The explosion that killed Chatah occurred only a short walk away from the 2005 blast that killed former Prime Minister Rafiq Hariri, his political ally. Next month, an international tribunal will begin a trial that has indicted top Hezbollah operatives of orchestrating the bombing that killed Hariri, along with 21 other people.
Some officials saw a connection between the assassination of Chatah — who worked to establish the international tribunal and was the Hariri team’s interlocutor with the United Nations — and the looming trial.
"It is a message that their bombs are stronger and louder than justice," said Amal Mudallali, an advisor to Hariri who worked closely with Chatah. "They are saying they will continue killing with impunity…The world has tolerated them, and this was taken as a green light."
Chatah, who had previously served as Lebanon’s ambassador to the United States, made no secret of his political views. He ran a blog and a Twitter feed that blasted both Hezbollah and the Assad regime. He criticized the Lebanese Shiite paramilitary group on Twitter an hour before his death, writing that it "is pressing hard to be granted similar powers in security & foreign policy matters that Syria exercised in Lebanon for 15 yrs."
He was even more hostile to the Assad regime, which he saw as a ruthless dictatorship that was being kept alive only by Iranian support in the face of a popular uprising. "The Assad regime is incapable of adapting to a powersharing arrangement," he wrote in his last blog post. "The regime is brittle and fragile as it is brutal and ruthless. It can break but cannot bend. Assad knows it and Iran knows it."
It was not, however, Chatah’s anti-Assad and anti-Hezbollah views that set him apart from others in the Lebanese political sphere. As a Sunni politician and a Hariri ally, those were to be expected. Rather, what distinguished him was his keen sense of history, and a curiosity about where his community and the region were heading. He often sounded more like a professor than a politician: The last time we met, he wanted to speak not of the daily political feuds in Beirut, but the larger shifts in U.S. policy toward the Middle East and the asymmetrical strategies that allowed Iran to compete for influence with the world’s greatest superpower.
Andrew Exum, a former special advisor for Middle East policy at the Defense Department who met with Chatah in the course of his work, described him as "the Westerner’s ideal of a Lebanese politician – urbane, highly educated, [and] secular."
Exum described Chatah’s attractiveness to a Western audience as potentially as much a liability as a benefit.

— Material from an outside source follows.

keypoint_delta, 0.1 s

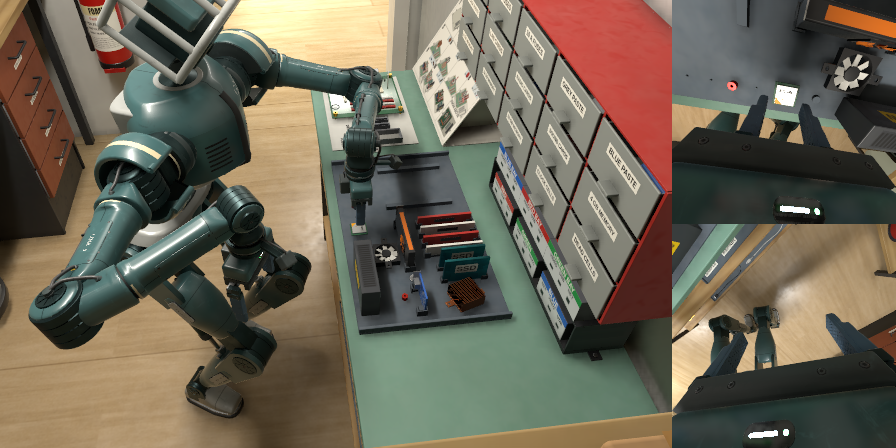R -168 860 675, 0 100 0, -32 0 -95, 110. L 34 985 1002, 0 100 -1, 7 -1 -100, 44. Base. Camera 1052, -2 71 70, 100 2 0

With the U.S.-led war in Iraq, the Hariri assassination, and persistent sectarian violence in Lebanon, he feared, the Sunni community was becoming more attracted to fundamentalist clerics than moderate, secular politicians like Chatah. "I warned Chatah that Saad Hariri’s continued absence from Lebanon [he left in 2011 and has not returned since] was only exacerbating the dangerous political trends," he said. "Lebanon’s Sunnis were growing more radicalized, with dangerous consequences for everyone from the United States and Israel to the Hezbollah-supporting Shia community in Lebanon."

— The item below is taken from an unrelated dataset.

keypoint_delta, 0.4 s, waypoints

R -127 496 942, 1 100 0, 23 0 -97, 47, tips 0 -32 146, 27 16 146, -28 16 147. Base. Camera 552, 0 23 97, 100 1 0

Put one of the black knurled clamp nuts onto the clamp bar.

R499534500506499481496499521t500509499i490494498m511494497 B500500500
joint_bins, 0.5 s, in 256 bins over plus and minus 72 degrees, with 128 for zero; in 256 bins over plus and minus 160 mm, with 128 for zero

The fallout from Chatah’s killing, however, could provoke an intensely local reaction. He hailed from Tripoli, and some shops there have already closed to mourn his death. The northern city was already on a knife’s edge: A grenade attack hit an army convoy there last night, and Human Rights Watch has warned that the "government’s security response has been weak" in the face of fighting between the Sunni and Alawite communities there. The city could see an upsurge of violence as factions seize on the popular anger from the blast to settle local scores.

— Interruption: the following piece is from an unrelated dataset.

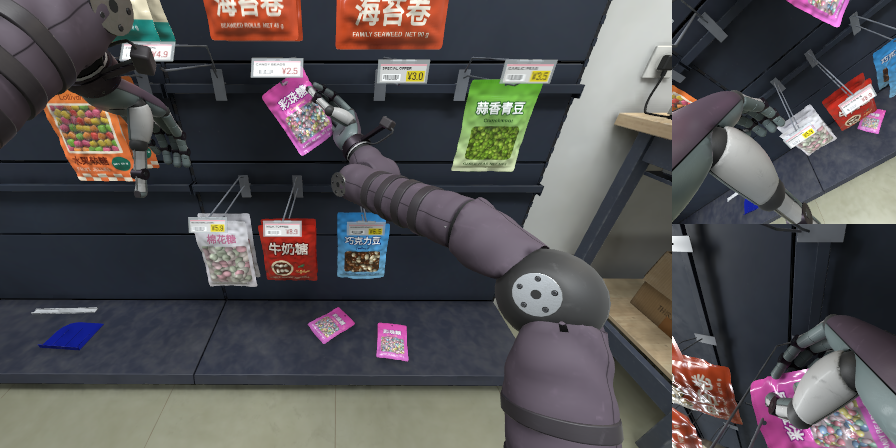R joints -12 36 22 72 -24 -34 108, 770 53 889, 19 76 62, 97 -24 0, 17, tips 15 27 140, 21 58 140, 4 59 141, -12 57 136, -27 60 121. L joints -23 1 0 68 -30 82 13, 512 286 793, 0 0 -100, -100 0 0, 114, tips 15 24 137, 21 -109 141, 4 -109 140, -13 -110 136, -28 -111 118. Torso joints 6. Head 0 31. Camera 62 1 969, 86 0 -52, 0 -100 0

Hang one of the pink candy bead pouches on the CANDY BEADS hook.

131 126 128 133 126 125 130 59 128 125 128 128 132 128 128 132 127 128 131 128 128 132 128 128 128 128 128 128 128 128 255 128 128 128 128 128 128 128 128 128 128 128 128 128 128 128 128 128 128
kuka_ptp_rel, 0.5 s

There is also the bigger question of whether the Syrian war will drag Lebanon into full-blown civil conflict. Chatah had hoped that Lebanon just might muddle through — that a regional accord and the state’s institutions, as weak as they may be, could protect the country from chaos. Nobody can yet say whether those hopes are completely dashed, but the future looks grimmer than it did yesterday.